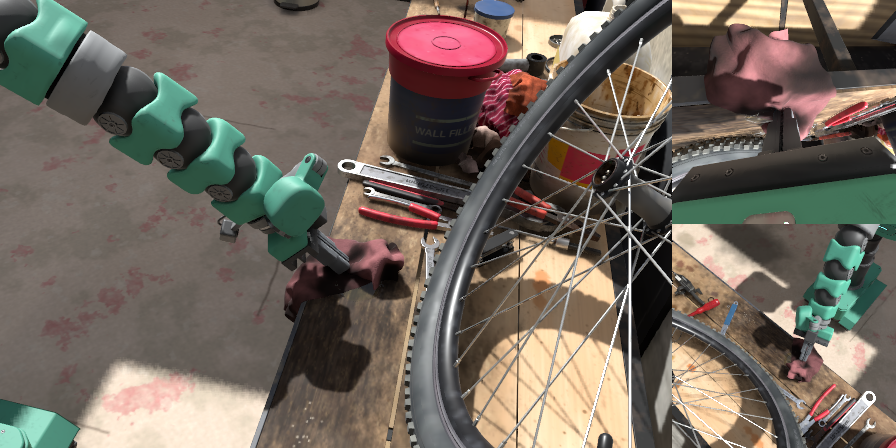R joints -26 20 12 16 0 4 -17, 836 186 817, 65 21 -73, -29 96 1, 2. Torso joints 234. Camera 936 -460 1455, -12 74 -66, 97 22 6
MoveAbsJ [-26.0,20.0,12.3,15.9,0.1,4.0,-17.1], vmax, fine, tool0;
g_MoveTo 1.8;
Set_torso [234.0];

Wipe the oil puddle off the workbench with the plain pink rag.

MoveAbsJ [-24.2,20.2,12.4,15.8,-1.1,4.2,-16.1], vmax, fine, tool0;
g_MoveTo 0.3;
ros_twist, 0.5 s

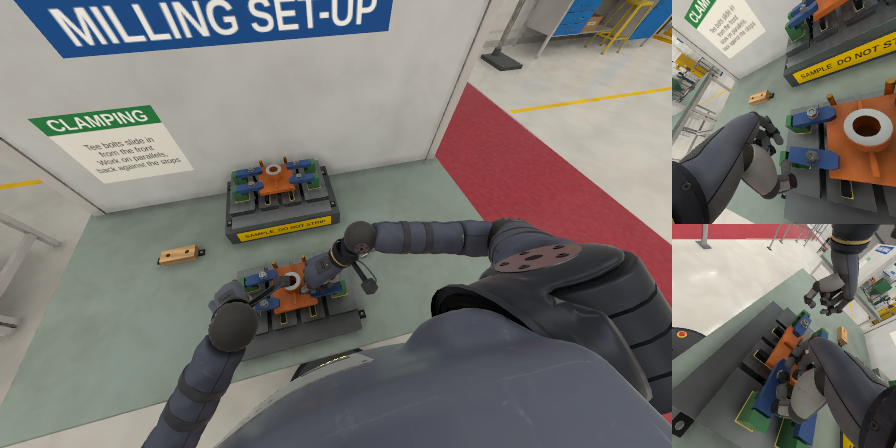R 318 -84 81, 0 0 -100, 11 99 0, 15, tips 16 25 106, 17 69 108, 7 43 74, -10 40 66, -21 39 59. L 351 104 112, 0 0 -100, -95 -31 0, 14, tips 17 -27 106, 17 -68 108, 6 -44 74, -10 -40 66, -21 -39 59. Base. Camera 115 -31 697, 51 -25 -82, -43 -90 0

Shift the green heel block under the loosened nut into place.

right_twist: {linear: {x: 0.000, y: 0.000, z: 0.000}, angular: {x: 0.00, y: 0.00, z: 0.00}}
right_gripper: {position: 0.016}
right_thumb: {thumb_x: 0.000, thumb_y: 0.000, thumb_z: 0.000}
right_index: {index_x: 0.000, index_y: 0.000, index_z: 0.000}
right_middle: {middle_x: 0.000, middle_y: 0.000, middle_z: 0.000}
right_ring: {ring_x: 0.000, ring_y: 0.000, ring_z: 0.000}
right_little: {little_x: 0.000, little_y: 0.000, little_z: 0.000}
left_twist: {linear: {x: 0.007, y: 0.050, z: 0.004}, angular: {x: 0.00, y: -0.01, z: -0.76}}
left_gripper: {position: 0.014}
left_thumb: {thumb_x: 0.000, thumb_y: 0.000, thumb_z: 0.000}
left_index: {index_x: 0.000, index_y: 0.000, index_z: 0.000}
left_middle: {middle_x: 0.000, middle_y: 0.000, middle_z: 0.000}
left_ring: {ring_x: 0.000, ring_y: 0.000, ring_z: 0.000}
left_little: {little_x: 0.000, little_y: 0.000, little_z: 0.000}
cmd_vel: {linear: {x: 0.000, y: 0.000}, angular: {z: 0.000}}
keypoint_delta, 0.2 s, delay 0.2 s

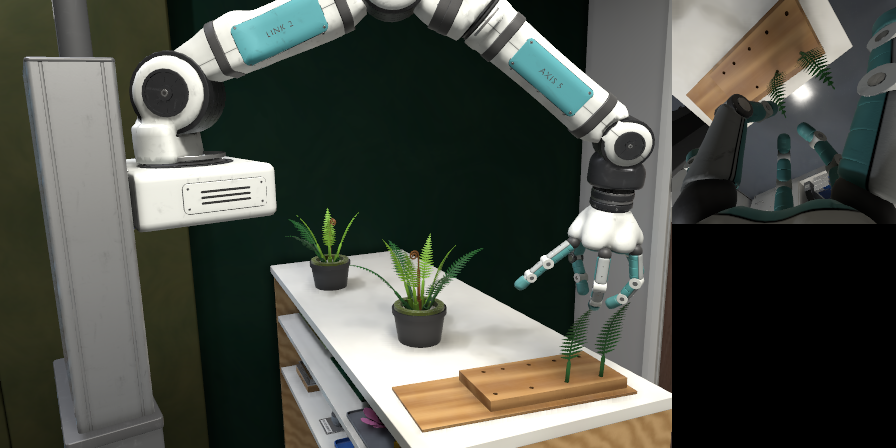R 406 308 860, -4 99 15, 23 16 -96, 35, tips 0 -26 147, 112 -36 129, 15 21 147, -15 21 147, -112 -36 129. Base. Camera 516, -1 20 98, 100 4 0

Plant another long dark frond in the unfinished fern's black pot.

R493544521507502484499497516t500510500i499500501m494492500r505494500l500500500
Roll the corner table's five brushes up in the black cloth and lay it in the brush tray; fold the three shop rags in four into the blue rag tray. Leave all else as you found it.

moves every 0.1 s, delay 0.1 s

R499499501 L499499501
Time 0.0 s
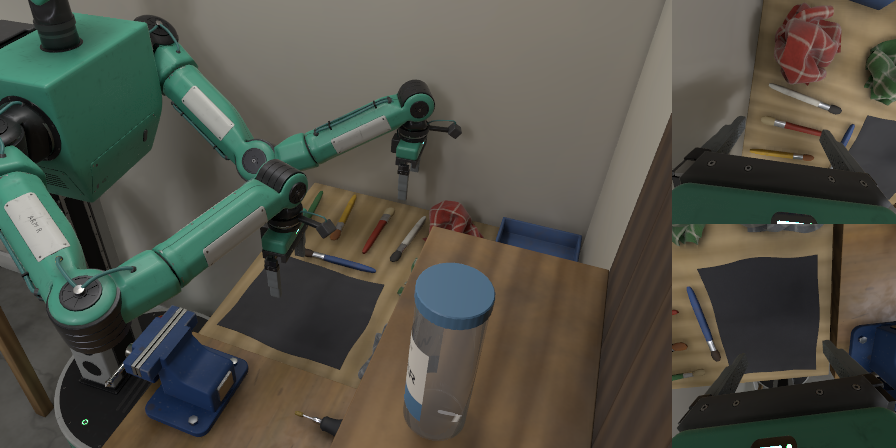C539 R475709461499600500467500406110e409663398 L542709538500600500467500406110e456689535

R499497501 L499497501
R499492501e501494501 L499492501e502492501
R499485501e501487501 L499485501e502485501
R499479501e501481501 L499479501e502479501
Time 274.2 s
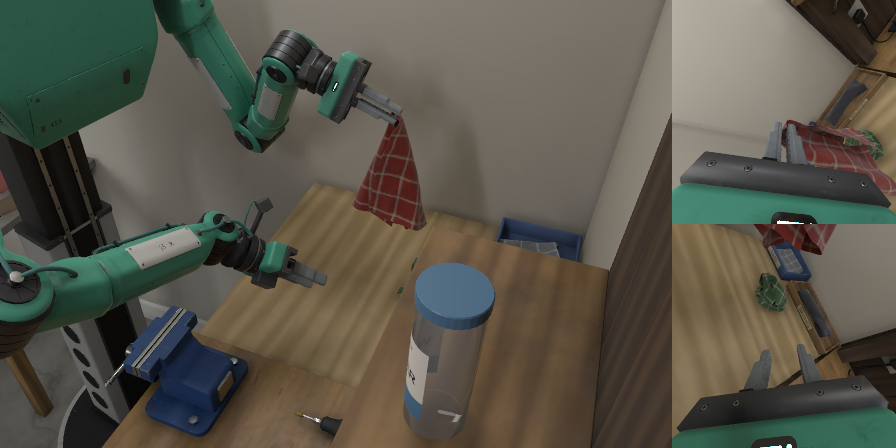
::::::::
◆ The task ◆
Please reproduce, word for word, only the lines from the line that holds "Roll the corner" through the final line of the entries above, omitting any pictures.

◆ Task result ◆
Roll the corner table's five brushes up in the black cloth and lay it in the brush tray; fold the three shop rags in four into the blue rag tray. Leave all else as you found it.

moves every 0.1 s, delay 0.1 s

R499499501 L499499501
Time 0.0 s
C539 R475709461499600500467500406110e409663398 L542709538500600500467500406110e456689535

R499497501 L499497501
R499492501e501494501 L499492501e502492501
R499485501e501487501 L499485501e502485501
R499479501e501481501 L499479501e502479501
Time 274.2 s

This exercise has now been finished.